Mao Tse Tung once remarked that it takes an intellectual ten years to rejoin the people, but I suppose the time estimate for students would be much shorter. Only yesterday we arrived here children fresh from suburban hothouses, living contradictions cast up by a society which was twisting us as much as those we were being trained to rule. For all God's dangers, our critique of a "Harvard education" will spring again and again from our struggle to become "ordinary" in the most profound sense of the term.
Who among us, after all, wants more than to be able to look back, when someday the touch grows cold, upon oceans of light, upon friends and lovers touched and embraced, upon comrades with whom we have shared honest work, and strangers well-met along the way? We are going to have to take risks to build social contexts for that kind of life--risks in some instances with nearly overwhelming feelings of loss, loneliness, pain, and humility along the way to a deeper joy we have scarcely remember exists, yet never completely forgotten.
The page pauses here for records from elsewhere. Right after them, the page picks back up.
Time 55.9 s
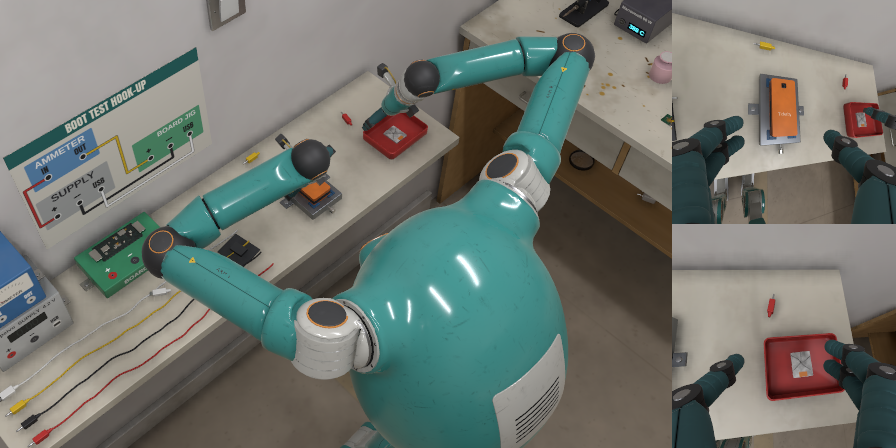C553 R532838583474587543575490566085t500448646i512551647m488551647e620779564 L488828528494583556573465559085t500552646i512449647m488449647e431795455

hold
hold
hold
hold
After all, it is 1976; the country is changing, and we are growing old so young. I think some of ourclassmates have left us because they've found the courage to stop putting a brave face on things, and have brought themselves instead to the touchstones of whatever dreams they still harbor, to see how they live, what has become of them, and whether they may yet "rejoin the people" in themselves.
1. James Baldwain, The Fire Next Time (Dell pb) p. 128.
2. How Harvard Rules, booklet published by the African Research Group during the strike, 1969.
3. Ibid, front cover.
4. Erik Erikson, in Daniel Bell (ed) Toward the Year 2000 (Free Press, 1968) p. 188.
James A. Sleeper is writing his thesis on the socialization of suburban adolescents.